Category Archives: GoLang

Crawl and save a website as PDF files

The web is constantly changing and sometimes sites are deleted as the business or people behind it moves on. Recently we removed a few sites as we were doing maintenance and updates on the many sites we run at work. Some of them had interesting content – for personal or professional reasons, and we wanted to make a static copy of the sites before deleting the sites completely.

I have not found any easy, simple and well-working software, which can produce and an all-inclusive downloaded copy of a website (including all resources sourced from CDNs and 3rd party sites (to actually make them browsable offline). As I needed to make the copy reasonable fast, I choose to try to capture the contents of the site (a text/article heavy site) as PDFs.
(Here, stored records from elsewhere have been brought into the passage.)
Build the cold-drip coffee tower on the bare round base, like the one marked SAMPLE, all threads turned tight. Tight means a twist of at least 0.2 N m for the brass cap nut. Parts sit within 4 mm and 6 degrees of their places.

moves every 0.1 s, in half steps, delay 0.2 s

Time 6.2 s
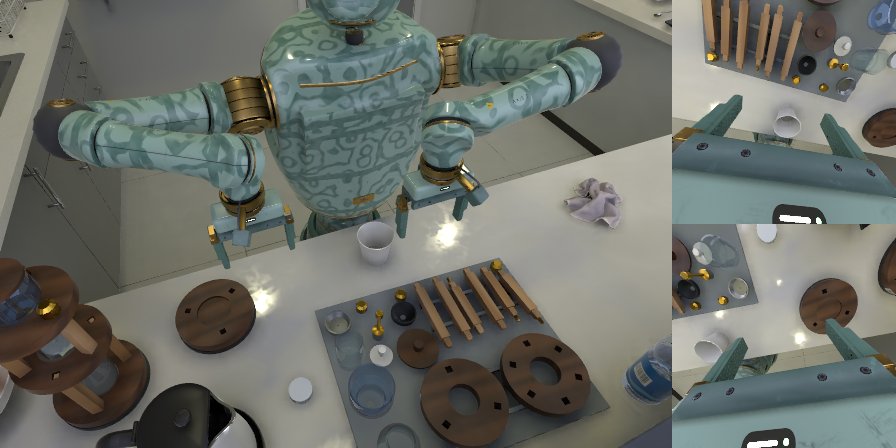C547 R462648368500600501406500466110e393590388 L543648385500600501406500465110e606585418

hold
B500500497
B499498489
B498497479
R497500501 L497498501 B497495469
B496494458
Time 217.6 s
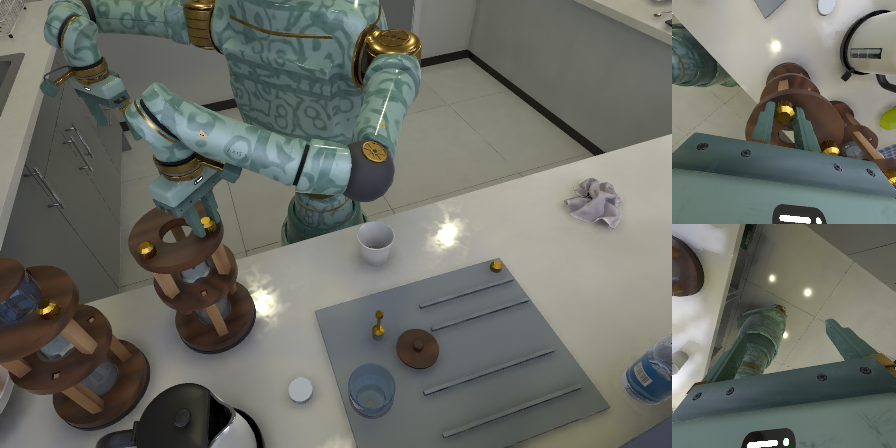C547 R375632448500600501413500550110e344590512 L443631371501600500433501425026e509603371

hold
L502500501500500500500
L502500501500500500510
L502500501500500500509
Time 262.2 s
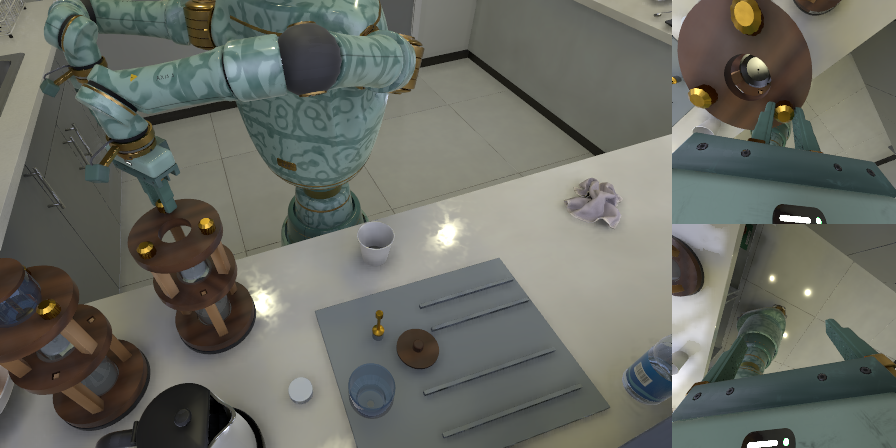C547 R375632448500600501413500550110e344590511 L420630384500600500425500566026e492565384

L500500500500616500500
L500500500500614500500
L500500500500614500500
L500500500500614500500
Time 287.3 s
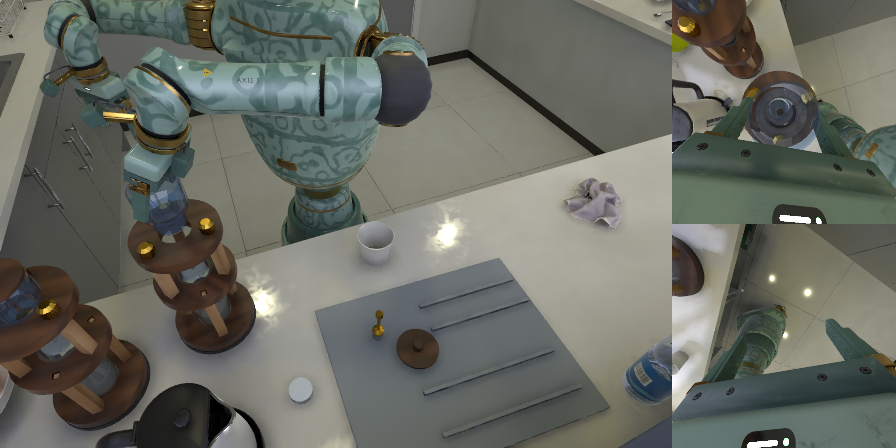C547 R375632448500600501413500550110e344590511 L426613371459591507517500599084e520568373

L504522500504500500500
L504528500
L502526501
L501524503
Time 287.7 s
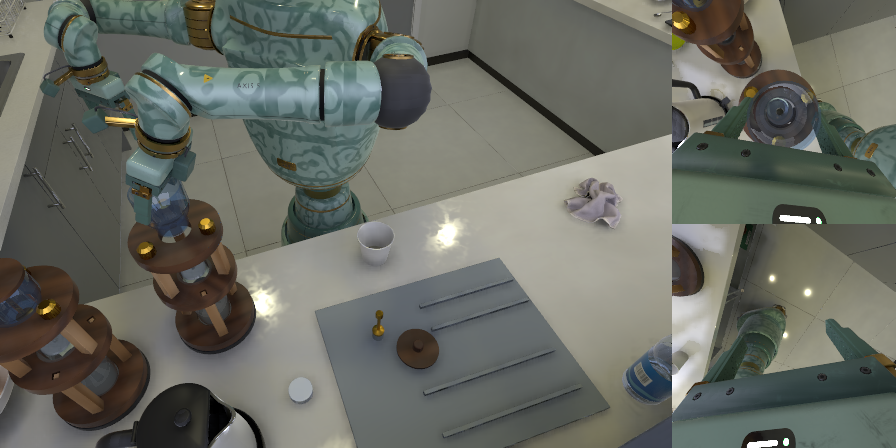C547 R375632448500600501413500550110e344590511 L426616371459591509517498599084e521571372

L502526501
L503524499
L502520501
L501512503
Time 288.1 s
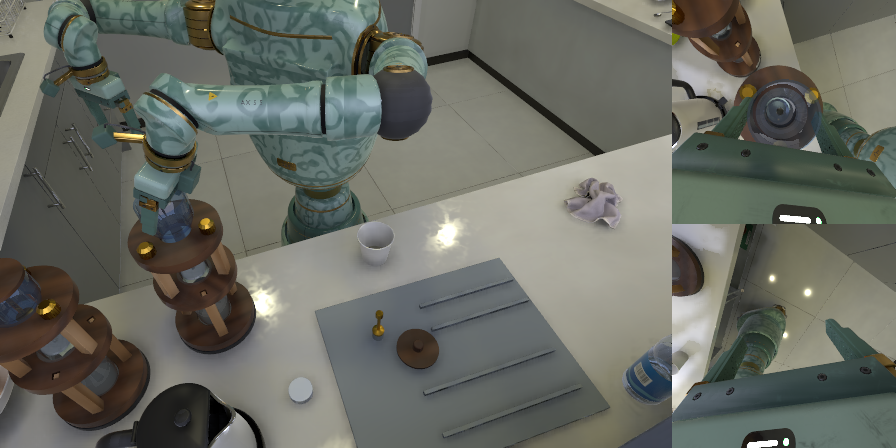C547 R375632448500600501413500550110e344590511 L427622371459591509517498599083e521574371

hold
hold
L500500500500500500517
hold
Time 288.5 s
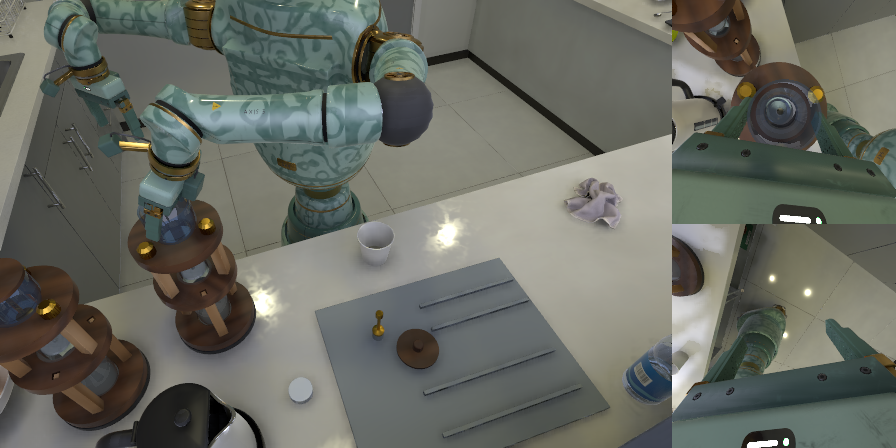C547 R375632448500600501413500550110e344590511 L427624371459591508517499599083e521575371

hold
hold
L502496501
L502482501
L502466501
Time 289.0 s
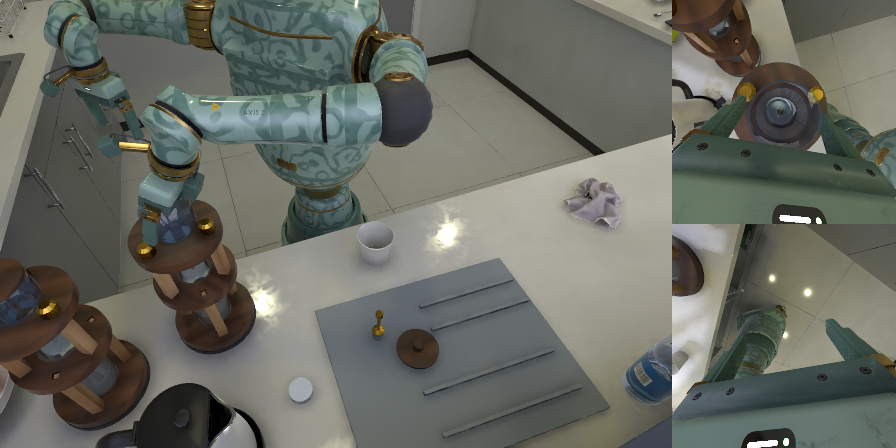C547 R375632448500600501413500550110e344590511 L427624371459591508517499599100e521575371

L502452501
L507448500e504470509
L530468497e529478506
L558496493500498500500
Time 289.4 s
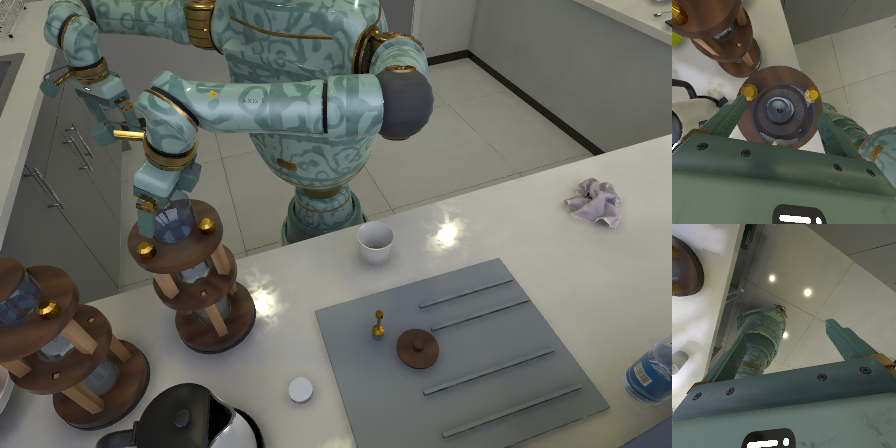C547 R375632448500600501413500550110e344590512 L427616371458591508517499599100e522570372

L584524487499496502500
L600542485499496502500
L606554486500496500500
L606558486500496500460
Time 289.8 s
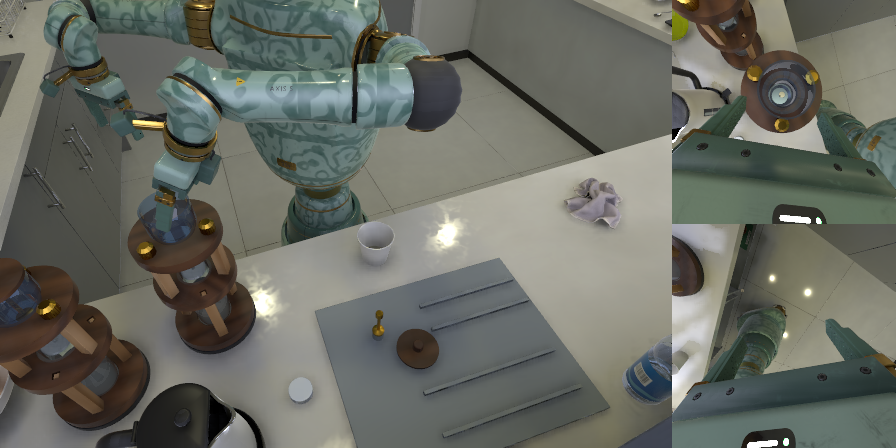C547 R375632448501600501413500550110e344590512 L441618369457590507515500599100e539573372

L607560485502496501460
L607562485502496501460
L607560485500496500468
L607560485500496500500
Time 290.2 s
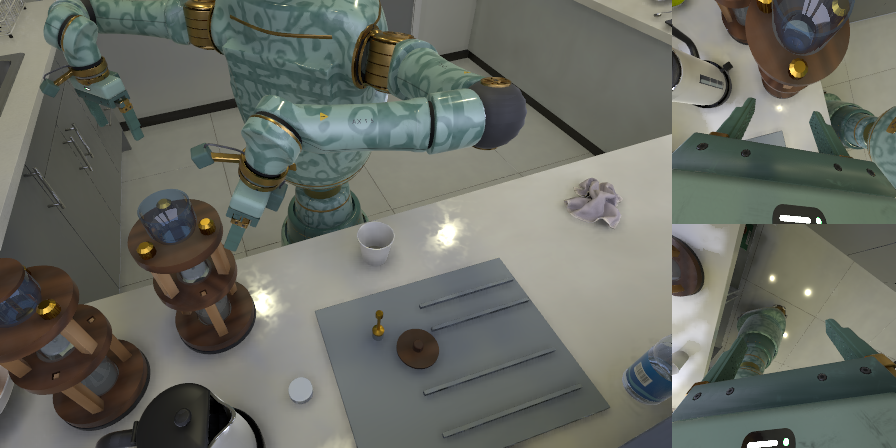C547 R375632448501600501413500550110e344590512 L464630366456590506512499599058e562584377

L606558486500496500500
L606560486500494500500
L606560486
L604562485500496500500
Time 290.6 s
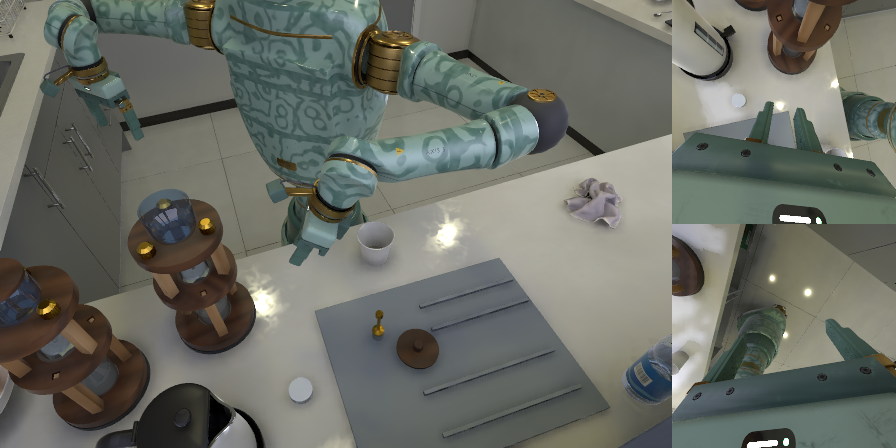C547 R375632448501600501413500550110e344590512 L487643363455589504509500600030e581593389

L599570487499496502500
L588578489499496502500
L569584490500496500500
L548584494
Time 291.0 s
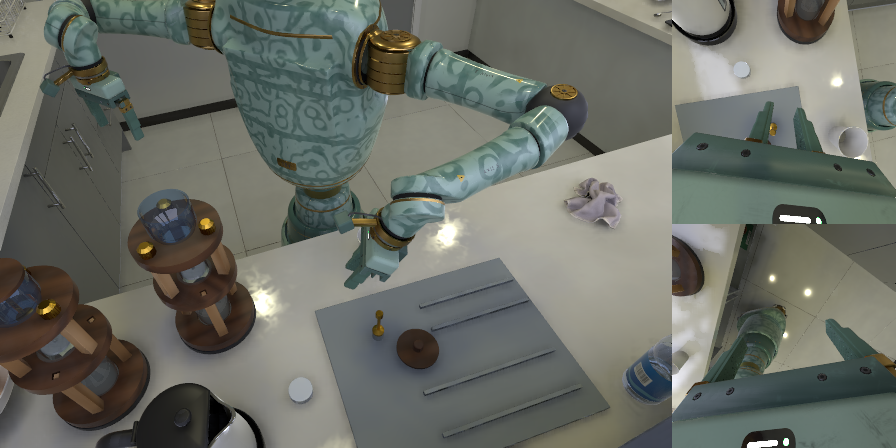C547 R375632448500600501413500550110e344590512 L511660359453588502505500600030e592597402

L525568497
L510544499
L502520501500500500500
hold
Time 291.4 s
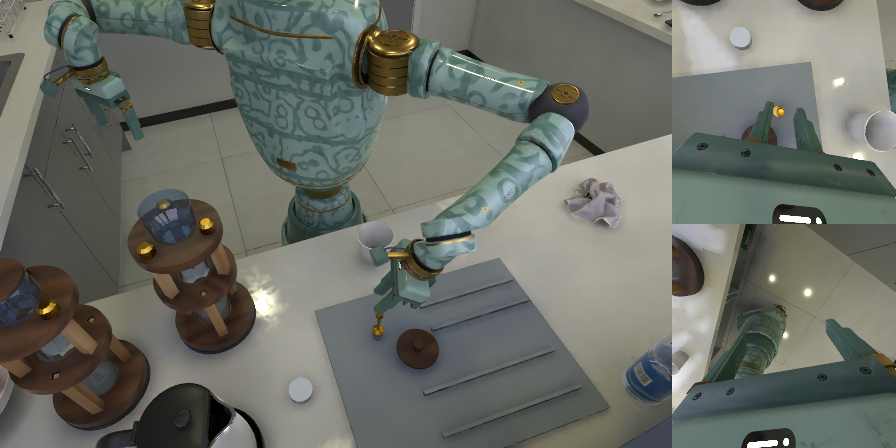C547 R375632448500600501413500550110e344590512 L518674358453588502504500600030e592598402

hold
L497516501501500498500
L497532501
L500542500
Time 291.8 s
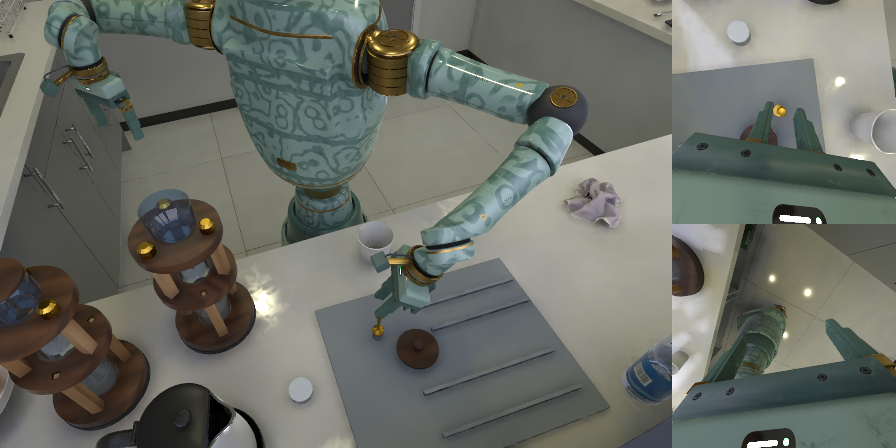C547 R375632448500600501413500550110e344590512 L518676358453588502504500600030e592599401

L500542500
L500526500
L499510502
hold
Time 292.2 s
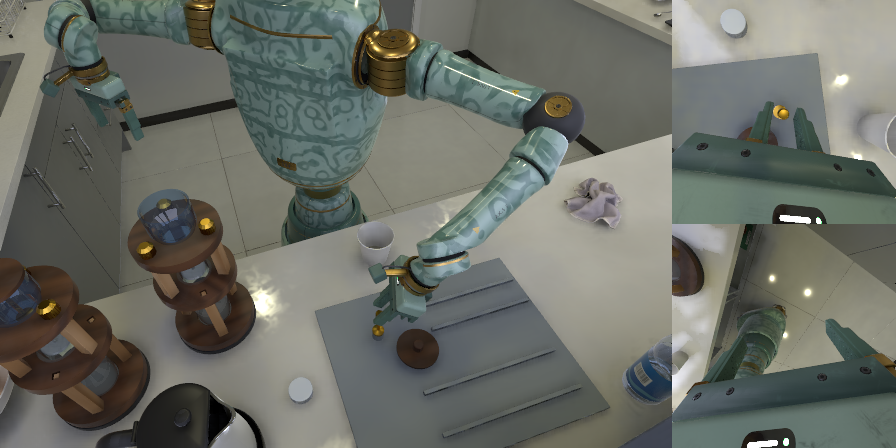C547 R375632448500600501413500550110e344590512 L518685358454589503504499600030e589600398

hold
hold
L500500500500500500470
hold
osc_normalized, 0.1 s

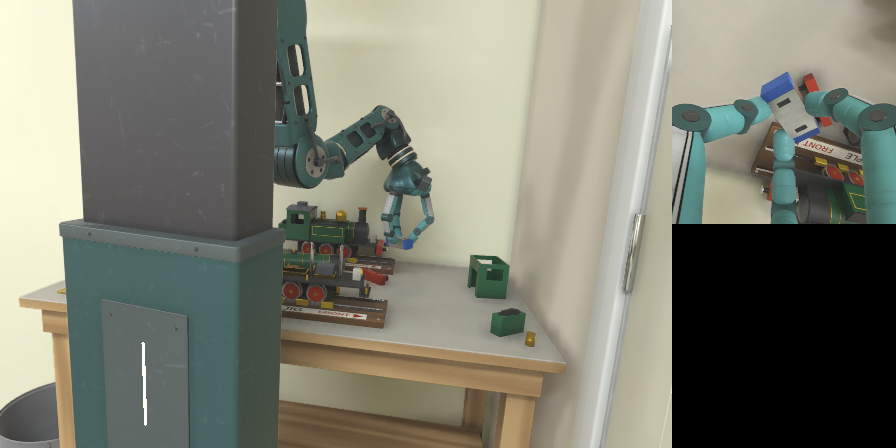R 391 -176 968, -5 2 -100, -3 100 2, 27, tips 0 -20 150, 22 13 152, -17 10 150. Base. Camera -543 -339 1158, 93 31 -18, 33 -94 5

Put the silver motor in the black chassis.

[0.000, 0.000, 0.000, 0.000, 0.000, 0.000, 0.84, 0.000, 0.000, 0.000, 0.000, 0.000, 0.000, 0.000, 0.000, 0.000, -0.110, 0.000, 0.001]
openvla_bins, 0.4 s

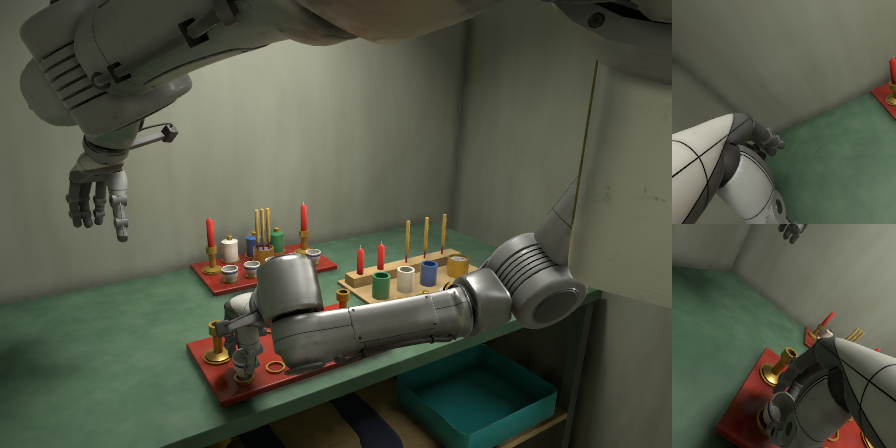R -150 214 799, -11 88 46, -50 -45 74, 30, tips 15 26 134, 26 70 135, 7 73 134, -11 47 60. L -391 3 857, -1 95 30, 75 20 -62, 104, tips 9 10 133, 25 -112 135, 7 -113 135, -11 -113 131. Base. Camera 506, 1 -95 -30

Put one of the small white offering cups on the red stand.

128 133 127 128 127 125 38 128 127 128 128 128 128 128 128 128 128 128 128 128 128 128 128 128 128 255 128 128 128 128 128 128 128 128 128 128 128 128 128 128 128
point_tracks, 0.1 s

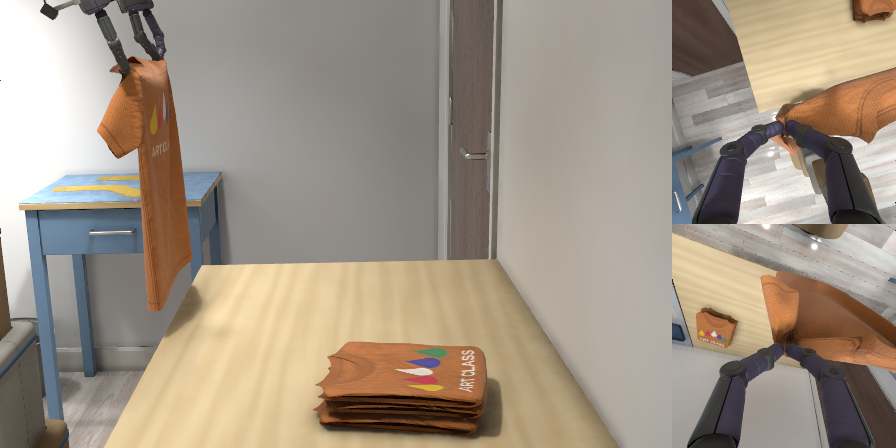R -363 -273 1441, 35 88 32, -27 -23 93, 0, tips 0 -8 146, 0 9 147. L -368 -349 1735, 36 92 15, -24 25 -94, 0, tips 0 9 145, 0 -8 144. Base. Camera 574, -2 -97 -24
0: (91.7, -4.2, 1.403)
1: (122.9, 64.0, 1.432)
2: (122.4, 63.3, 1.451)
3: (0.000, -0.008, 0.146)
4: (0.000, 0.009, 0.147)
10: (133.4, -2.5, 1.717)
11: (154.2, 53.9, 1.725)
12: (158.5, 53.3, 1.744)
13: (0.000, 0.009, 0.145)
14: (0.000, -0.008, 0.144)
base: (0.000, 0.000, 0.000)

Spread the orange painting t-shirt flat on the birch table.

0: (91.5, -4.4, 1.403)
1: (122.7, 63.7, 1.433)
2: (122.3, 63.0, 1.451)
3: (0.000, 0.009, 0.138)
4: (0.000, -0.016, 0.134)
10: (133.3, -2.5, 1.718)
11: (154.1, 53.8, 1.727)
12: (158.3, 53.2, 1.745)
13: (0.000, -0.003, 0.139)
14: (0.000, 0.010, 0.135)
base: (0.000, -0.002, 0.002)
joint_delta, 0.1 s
My solution was to (try to) crawl all links on the site (to pages on the site) and feed all the URLs to a browser for rendering and generating a PDF.
This is a rough overview of what it took.

Crawling the site, finding links

Go seems an interesting language and as it seems the Cooly package was suited to help do the job – and actually does most of the work, and the script needed (which found 500+ pages on the site I crawled) looks something like this (in Go – 1.8):

package main
 
import (
    "fmt"
    "os"
    "github.com/gocolly/colly"
)
 
func main() {
    // Instantiate default collector
    website := os.Args[1]
 
    c := colly.NewCollector(
        colly.AllowedDomains(website),
    )
 
    // On every a element which has href attribute call callback
    c.OnHTML("a[href]", func(e *colly.HTMLElement) {
        link := e.Attr("href")
        c.Visit(e.Request.AbsoluteURL(link))
    })
 
    c.OnRequest(func(r *colly.Request) {
        fmt.Println(r.URL.String())
    })
    c.Visit("https://" + website)
}

It assumes the site is running HTTPS and takes the domain name (a FQDN) as the first and only parameter and should be piped into a file, which will have the complete list of all URLs (one URL on every line). Run the script without piping to a file to see the output on STDOUT and validate it seems to work as expected.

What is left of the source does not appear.